Anne with an E

Not your mother's Anne of Green Gables

Anne of Green Gables is my mother’s favorite movie. She watches the 1980’s version several times every year. I will not mention this new version to her, for Anne with an E opens a window to the trauma that fills Anne’s memories.

I encourage fans of the books and previous incarnations to give this version a chance.

While many of the situations that the 1980s version uses for great humor remain in this new take, they often have a more painful subtext. You will not laugh away your tough day watching the antics of this Anne. The 1980s version is closer to the book, while the writer for this Netflix version, Moira Walley-Beckett, brings in a greater amount of darkness. This should not surprise anyone, given her years of work on Breaking Bad.

Amybeth McNulty as the plucky, dreaming girl who ends up at Green Gables is a marvelous mixture of over-the-top imagination and determination, and who only occasionally reveals the deep trauma she experienced. This version offers more of the backstory: the abuse, abandonment, and neglect that Anne experienced before a mistaken communication landed her at the train station where Matthew Cuthbert picks her up.

The flashbacks offer a window into the servitude she was forced into as an orphan; watching Mr. Hammond die of a heart attack as he viciously beats her does not return the audience to laughter so quickly. This revealed darkness makes the story seem more contemporary and stark. The tension in the drama over whether Anne should stay at Green Gables or be sent somewhere else plays at a much higher note.

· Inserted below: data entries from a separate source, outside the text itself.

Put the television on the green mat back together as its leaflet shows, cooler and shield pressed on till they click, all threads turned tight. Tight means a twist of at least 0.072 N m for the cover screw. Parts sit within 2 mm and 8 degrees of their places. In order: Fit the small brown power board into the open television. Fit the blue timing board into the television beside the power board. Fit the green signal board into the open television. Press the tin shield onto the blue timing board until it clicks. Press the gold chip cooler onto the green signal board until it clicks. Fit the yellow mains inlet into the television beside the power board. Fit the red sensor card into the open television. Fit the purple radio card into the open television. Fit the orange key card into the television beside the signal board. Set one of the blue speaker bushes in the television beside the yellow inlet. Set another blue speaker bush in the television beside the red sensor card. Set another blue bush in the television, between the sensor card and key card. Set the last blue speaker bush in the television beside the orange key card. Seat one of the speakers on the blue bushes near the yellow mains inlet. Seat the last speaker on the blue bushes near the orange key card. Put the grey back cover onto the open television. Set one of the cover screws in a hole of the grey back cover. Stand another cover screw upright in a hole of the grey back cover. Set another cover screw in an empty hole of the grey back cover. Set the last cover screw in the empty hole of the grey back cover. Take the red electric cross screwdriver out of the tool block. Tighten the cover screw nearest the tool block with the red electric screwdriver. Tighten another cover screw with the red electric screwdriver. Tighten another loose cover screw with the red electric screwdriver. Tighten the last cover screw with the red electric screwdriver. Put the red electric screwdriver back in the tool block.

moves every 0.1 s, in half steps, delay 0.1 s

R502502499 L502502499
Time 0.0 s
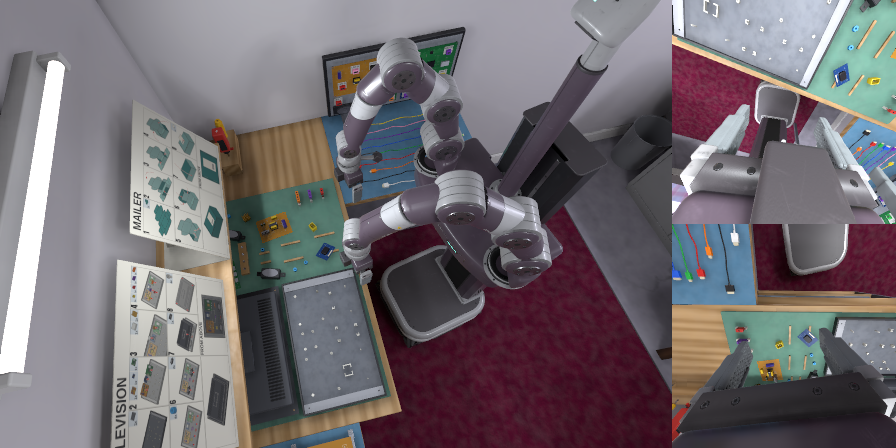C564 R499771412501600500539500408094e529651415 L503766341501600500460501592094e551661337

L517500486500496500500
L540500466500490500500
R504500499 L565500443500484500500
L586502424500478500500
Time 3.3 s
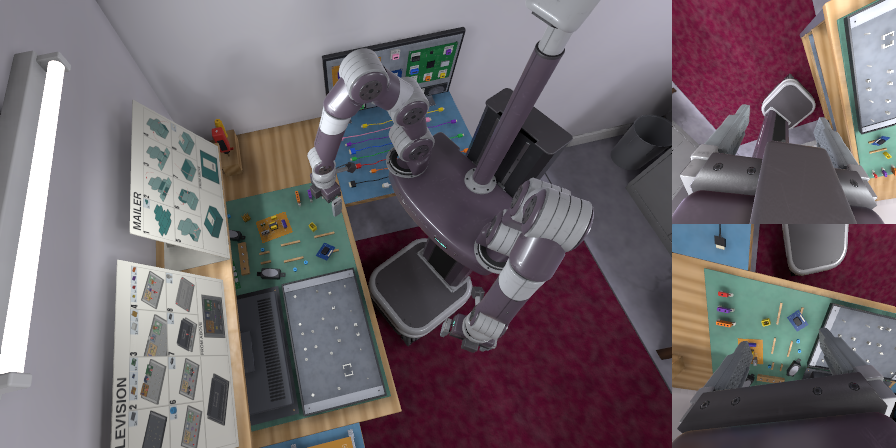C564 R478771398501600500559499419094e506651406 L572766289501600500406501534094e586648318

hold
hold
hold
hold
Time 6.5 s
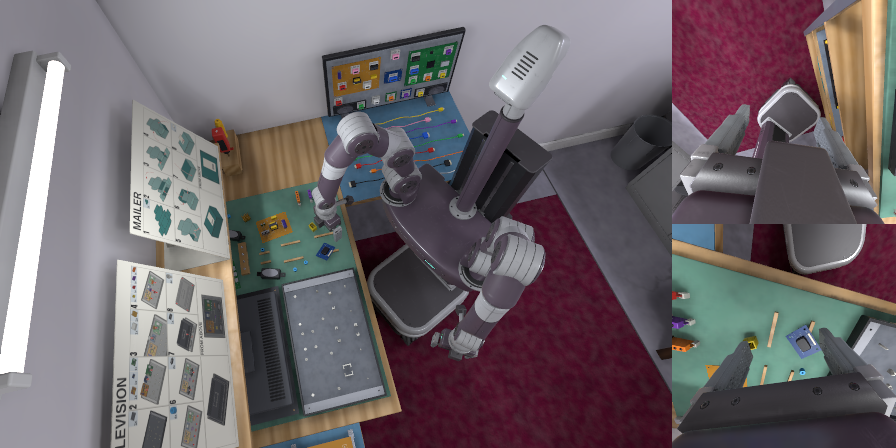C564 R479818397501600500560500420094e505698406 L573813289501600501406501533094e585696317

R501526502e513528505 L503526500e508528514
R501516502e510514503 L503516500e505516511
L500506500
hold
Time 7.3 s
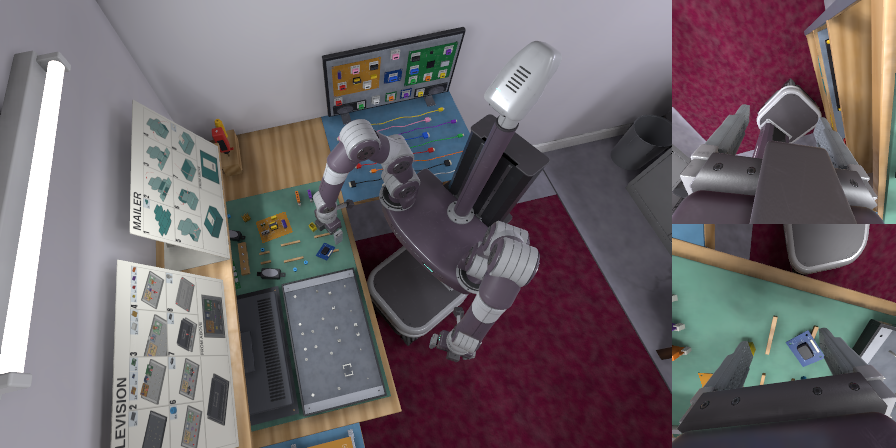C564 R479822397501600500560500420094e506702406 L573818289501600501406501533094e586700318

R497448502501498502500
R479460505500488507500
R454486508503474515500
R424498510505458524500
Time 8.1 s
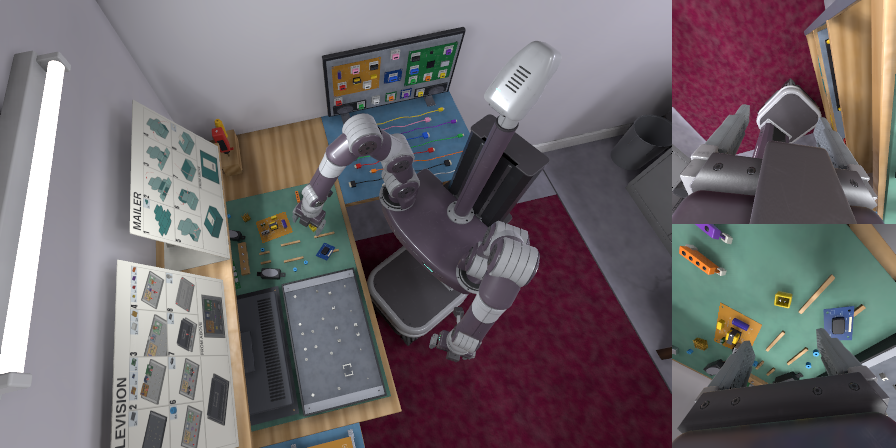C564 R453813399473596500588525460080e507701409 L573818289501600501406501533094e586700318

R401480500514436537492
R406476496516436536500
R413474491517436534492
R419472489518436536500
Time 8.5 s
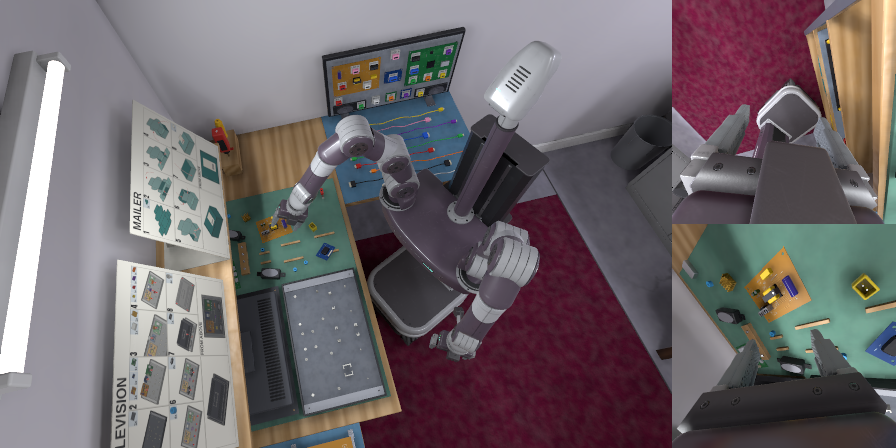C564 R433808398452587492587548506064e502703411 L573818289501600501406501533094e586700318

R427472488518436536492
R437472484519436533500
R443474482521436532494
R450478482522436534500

Does this improve on earlier versions? Probably not, but it does offer an equally compelling story. It makes us feel at a deeper level how affected Anne is by her traumatic past and how amazingly different her experience at Green Gables is. When she claims that girls can do anything that boys can do, as she urges the Cuthberts to let her stay, we understand her motivation to try anything to stay away from the orphanage. To go from having no value other than as a house servant to being part of a family is starkly evident in this adaptation. To be a young girl without a family is an unenviable position. Positive thinking and humor only go so far, and that is where this Anne grabbed me.

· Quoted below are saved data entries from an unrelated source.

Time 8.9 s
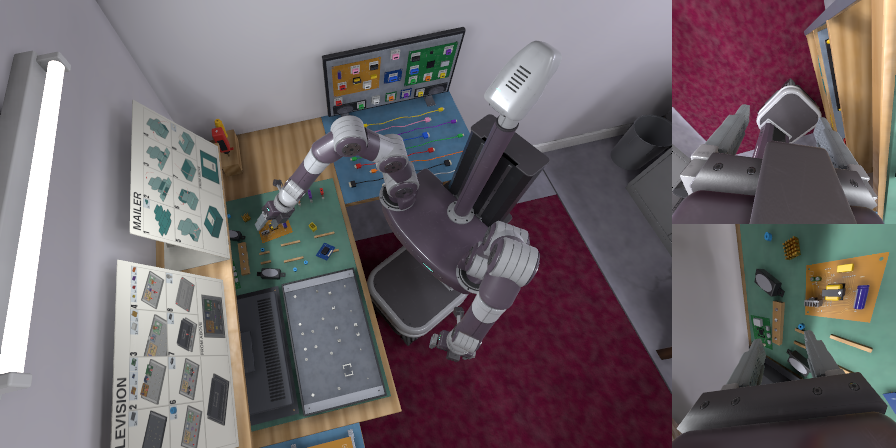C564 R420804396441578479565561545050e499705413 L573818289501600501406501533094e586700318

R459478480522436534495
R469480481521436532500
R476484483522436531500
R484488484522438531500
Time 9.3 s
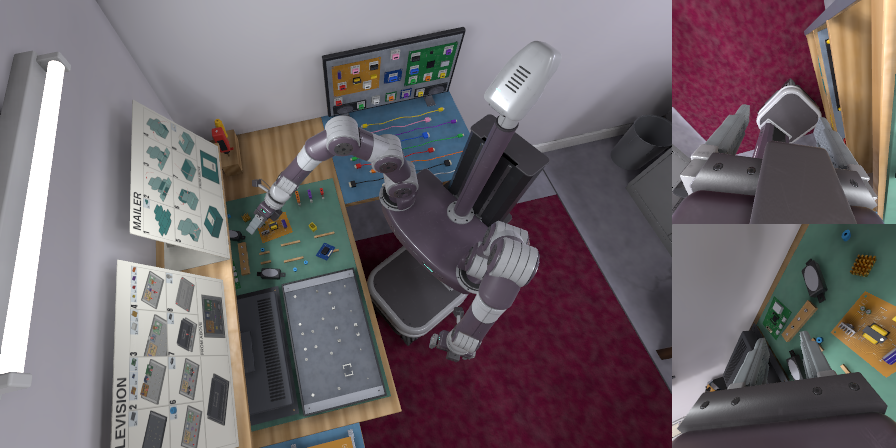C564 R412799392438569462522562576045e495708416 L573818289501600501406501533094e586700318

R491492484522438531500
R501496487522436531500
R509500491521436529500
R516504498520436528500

The landscapes are high contrast and lack the oversaturated greens, which reminds us we are not in a fairy tale and all may not end happily. The vistas are beautiful and have a cinematic quality that the earlier production never attempted.

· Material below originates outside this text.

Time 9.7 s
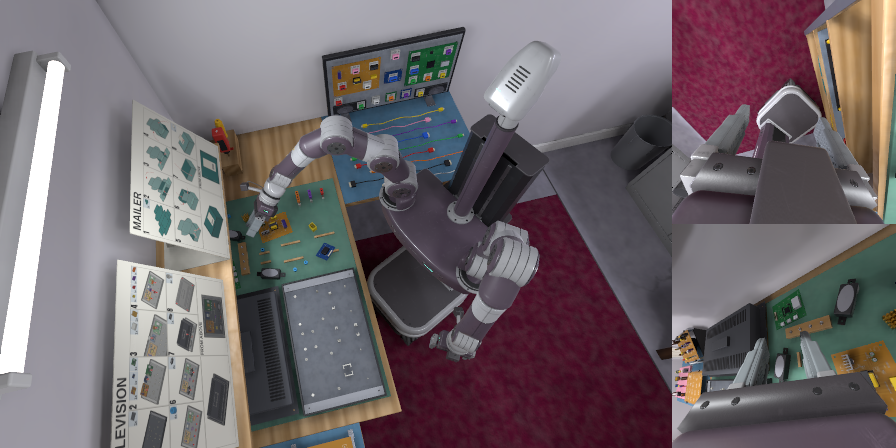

Anne with an E may try too hard to be relevant as it pushes issues of feminism and environmentalism. This seemed most evident in the episode of the house fire, where everyone seems to be against Anne until she shows them how to save the house. Were there really no adults who had yet discovered how air and fire interact? The opposition to her is so over the top that it becomes unbelievable. Can’t writers find narrative ways to demonstrate an issue without making everyone appear either black or white while offering few models of empathetic behavior? Humans and their stories should offer more complexity. I appreciated this nuance as we see under the surface the trauma that Anne carries, but I wanted that complexity to be extended to other characters as well.

The other scene that seems to offer false notes is when Matthew looks for solutions to the potential loss of the farm. I won’t share what happens, but it seems out of character for the one developed in the series. Marilla and Matthew have backstories built into this adaptation, but they don’t assist with character development in the same way that Anne’s anger, fear, and daydreaming flow naturally from the revealed backstory.

The opening credit sequence is an amazing collage of multilayered faces and objects of nature moving as if part of a time-lapse and in perfect sync with a mournful tune, Ahead by a Century performed by The Tragically Hip. I actually want to see the images every time a new episode played.

I encourage fans of the books and previous incarnations to give this version a chance. I don’t consider this to be family fare, so parents may want to be cautious. Anne is growing up, and wails when experiencing her first period, “But, I’m not ready to be a woman.” This is a grownup version that exposes the deep trauma of Anne’s past, which makes the love in her current life so much richer.

 

All reviews express the opinions of the reviewer, not necessarily the views of Third Way.